Les scientifiques ont détecté la première onde gravitationnelle prévue depuis longtemps en 2015 et depuis lors, ils recherchent de meilleurs détecteurs. Mais la Terre est chaude et bruyante sismiquement, ce qui limitera toujours l’efficacité des détecteurs terrestres.
La Lune est-elle le bon endroit pour un nouvel observatoire d’ondes gravitationnelles ? Ça pourrait être. L’envoi de télescopes dans l’espace a bien fonctionné, et l’installation d’un observatoire GW sur la Lune pourrait également l’être, même si la proposition est évidemment très complexe.
L’essentiel de l’astronomie concerne la lumière. Mieux nous le ressentons, plus nous en apprenons sur la nature. C’est pourquoi des télescopes comme Hubble et JWST sont dans l’espace. L’atmosphère terrestre déforme les images des télescopes et bloque même une partie de la lumière, comme l’infrarouge. Les télescopes spatiaux résolvent ces deux problèmes et ont révolutionné l’astronomie.

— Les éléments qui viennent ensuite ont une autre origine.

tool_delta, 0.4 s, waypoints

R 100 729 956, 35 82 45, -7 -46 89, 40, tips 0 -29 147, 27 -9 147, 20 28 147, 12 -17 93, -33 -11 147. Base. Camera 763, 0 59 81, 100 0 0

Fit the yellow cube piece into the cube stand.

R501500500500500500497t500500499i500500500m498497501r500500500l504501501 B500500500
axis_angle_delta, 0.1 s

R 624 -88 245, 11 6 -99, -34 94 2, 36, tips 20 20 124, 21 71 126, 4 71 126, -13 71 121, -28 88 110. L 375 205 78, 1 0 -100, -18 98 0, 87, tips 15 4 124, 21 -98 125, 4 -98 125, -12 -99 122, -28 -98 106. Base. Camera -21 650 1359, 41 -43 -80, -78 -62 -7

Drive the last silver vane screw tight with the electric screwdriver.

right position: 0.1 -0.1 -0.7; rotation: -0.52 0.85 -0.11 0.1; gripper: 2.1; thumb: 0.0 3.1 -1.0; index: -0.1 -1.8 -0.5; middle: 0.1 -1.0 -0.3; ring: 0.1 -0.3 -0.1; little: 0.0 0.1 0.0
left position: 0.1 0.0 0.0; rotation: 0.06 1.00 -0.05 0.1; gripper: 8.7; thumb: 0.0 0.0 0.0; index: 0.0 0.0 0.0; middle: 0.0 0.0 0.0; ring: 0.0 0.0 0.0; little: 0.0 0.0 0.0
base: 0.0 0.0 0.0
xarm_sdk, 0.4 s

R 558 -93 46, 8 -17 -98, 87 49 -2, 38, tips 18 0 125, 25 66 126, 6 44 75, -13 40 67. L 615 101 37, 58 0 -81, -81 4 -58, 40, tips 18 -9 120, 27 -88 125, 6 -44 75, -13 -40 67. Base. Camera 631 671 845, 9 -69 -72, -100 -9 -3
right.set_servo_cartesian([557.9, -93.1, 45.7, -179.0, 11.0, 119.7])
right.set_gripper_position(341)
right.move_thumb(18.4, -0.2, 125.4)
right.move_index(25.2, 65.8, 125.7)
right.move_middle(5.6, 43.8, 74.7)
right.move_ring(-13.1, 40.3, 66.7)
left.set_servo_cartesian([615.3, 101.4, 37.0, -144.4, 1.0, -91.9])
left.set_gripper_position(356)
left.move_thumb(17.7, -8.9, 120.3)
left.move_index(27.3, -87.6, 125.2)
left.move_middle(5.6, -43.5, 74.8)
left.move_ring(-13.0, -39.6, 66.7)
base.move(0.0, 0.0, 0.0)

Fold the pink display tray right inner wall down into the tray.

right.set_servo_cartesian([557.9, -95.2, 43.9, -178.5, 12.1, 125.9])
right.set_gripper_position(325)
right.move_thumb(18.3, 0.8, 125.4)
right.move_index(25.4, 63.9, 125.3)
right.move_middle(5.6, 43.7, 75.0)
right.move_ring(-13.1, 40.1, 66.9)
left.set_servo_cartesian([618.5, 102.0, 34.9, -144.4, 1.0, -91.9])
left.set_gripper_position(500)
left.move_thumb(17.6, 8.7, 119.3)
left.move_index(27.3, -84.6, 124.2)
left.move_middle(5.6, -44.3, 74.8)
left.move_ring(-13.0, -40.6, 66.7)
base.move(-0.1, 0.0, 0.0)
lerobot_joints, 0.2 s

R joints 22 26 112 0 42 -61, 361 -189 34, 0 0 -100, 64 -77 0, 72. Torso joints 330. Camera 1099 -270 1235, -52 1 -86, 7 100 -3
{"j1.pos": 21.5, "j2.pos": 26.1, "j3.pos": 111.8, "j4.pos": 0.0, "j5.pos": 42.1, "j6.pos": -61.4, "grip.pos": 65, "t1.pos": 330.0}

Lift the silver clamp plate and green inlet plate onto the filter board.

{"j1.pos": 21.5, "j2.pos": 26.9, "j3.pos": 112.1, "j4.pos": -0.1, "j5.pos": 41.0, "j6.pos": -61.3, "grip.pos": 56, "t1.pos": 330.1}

Les ondes gravitationnelles ne sont pas légères, mais leur détection nécessite néanmoins une extrême sensibilité. Tout comme l’atmosphère terrestre peut introduire du « bruit » dans les observations au télescope, l’activité sismique terrestre peut également causer des problèmes aux détecteurs d’ondes gravitationnelles. La Lune a un gros avantage sur notre planète dynamique et en constante évolution : elle a une activité sismique bien moindre.
Nous savons depuis l’époque d’Apollo que la Lune a une activité sismique. Mais contrairement à la Terre, la majeure partie de son activité est liée aux forces de marée et aux minuscules impacts de météorites. La majeure partie de son activité sismique est également plus faible et beaucoup plus profonde que celle de la Terre. Cela a attiré l’attention des chercheurs développant l’antenne lunaire à ondes gravitationnelles (LGWA).
Les développeurs de la LGWA ont rédigé un nouveau papier« L’antenne à ondes gravitationnelles lunaires : études de mission et cas scientifique », et l’a publié sur le arXiv serveur de préimpression. L’auteur principal est Parameswaran Ajith, physicien/astrophysicien du Centre international des sciences théoriques, Institut Tata de recherche fondamentale, Bangalore, Inde. Ajith est également membre de la collaboration scientifique LIGO.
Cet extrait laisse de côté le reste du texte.